The future holds promise for seamless collaboration between robots and humans, with exoskeletons – wearable robotic suits – leading the charge by augmenting human strength, endurance, and capabilities. However, crafting effective and safe exoskeletons goes beyond simply having cutting-edge hardware. Simulations play a critical role in optimizing and evaluating these robotic suits before they interact with humans.
![](https://www.pubmanu.com/wp-content/uploads/2024/04/Publication-Package-Services-1.jpg)
Historically, conventional approaches to exoskeleton simulations tend to focus solely on the mechanics of the exoskeleton itself, neglecting the crucial human element. This analogy is similar to choreographing a dance without considering both partners’ input. A novel approach bridges this gap by introducing human-motion-based simulations. These simulations consider the real-time movements of the person wearing the exoskeleton.

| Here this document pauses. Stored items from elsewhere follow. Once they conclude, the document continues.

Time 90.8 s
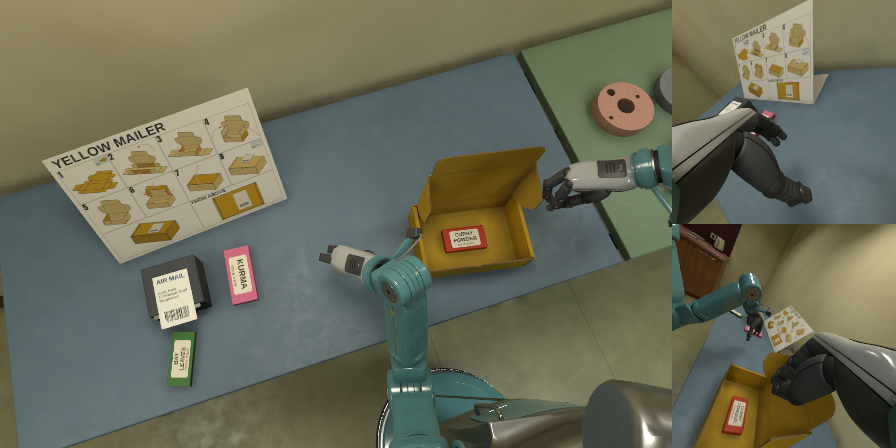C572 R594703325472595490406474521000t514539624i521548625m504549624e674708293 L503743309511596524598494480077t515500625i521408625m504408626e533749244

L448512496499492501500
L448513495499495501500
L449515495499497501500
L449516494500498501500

Rather than constructing a rigid human model within the simulation, realistic human motion data is imported from a digital human model. This allows the exoskeleton to respond naturally to the user’s movements, mimicking real-life scenarios. Additionally, the physical interaction between the exoskeleton and the human body is incorporated, accurately simulating the forces exerted at the connection points.
This approach offers several advantages:
- Realistic performance: The exoskeleton reacts to natural human motion, resulting in more accurate simulations and better design choices.
- Reduced complexity: Eliminating the need for a complex human model within the simulation saves time and computational resources.
- Optimized design: Simulations enable testing various exoskeleton configurations and support profiles, paving the way for optimal designs tailored to specific tasks and user needs.
The feasibility and accuracy of this human-motion-based simulation were validated through testing with a real shoulder exoskeleton. Simulations were compared to data from a lab study, demonstrating the approach’s effectiveness in replicating real-world interactions.
This novel approach has the potential to revolutionize exoskeleton development by:
- Enhancing safety and effectiveness: Simulation of real-world interactions ensures seamless and safe collaboration between exoskeletons and the human body.
- Accelerating development cycles: Rapid testing and optimization through simulation expedite the design process, bringing exoskeletons to market faster.
- Enabling personalized exoskeletons: The flexibility offered by simulation allows for tailoring exoskeleton designs to individual user needs and preferences.
The future of human-robot collaboration holds immense promise, and our human-motion-based simulation serves as a key step toward realizing this vision. By bridging the gap between humans and exoskeletons in the digital realm, we pave the way for a future where humans and robots work together, achieving feats beyond imagination.